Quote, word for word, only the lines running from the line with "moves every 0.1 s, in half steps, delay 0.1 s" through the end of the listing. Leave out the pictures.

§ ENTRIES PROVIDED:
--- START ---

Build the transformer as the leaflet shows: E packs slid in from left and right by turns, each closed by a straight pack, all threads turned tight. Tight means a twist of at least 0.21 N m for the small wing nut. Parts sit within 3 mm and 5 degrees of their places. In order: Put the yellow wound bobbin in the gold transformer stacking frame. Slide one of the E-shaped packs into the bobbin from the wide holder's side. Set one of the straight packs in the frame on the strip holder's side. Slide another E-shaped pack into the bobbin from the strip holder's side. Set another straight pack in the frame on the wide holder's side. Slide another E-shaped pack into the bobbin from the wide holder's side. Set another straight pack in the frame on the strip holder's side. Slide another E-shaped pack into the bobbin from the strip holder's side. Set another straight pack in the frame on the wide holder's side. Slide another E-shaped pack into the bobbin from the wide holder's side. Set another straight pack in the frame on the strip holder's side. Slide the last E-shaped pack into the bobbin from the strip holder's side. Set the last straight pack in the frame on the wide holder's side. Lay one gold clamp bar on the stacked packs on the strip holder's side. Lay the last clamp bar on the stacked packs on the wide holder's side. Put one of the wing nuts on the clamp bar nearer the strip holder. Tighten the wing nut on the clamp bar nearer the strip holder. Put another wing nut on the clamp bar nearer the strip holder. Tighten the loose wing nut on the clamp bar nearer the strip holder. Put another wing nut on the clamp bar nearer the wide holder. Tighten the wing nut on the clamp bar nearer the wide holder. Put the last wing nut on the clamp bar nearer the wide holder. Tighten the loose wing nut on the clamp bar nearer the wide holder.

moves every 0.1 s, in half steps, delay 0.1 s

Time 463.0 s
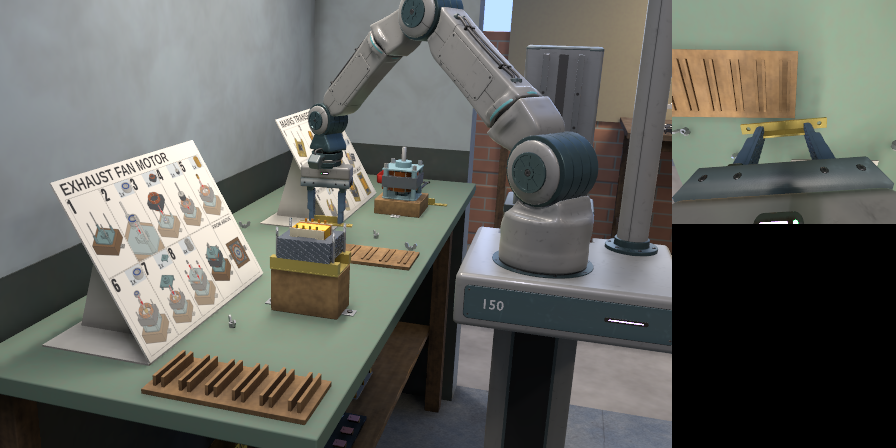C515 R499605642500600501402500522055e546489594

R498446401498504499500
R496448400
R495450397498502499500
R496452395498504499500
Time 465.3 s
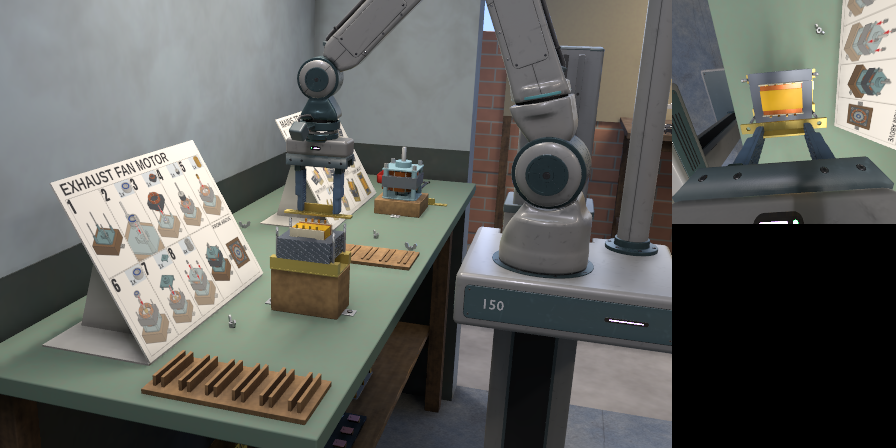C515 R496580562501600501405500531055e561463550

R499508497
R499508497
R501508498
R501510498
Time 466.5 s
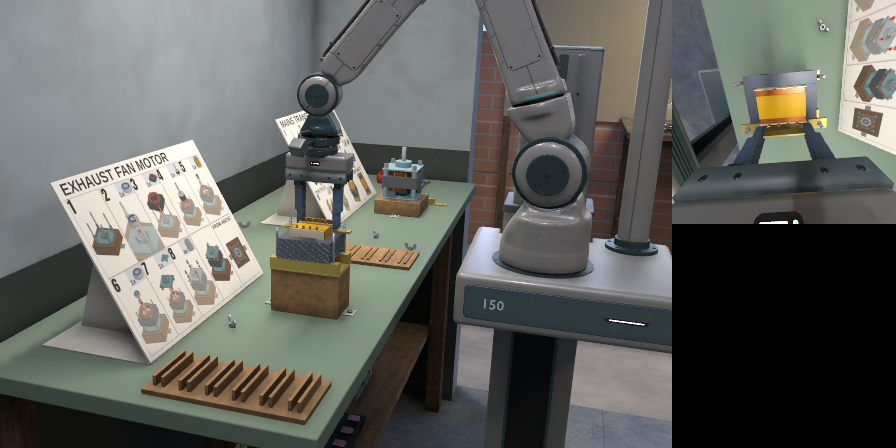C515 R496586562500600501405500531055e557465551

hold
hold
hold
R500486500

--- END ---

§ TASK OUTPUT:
moves every 0.1 s, in half steps, delay 0.1 s

Time 463.0 s
C515 R499605642500600501402500522055e546489594

R498446401498504499500
R496448400
R495450397498502499500
R496452395498504499500
Time 465.3 s
C515 R496580562501600501405500531055e561463550

R499508497
R499508497
R501508498
R501510498
Time 466.5 s
C515 R496586562500600501405500531055e557465551

hold
hold
hold
R500486500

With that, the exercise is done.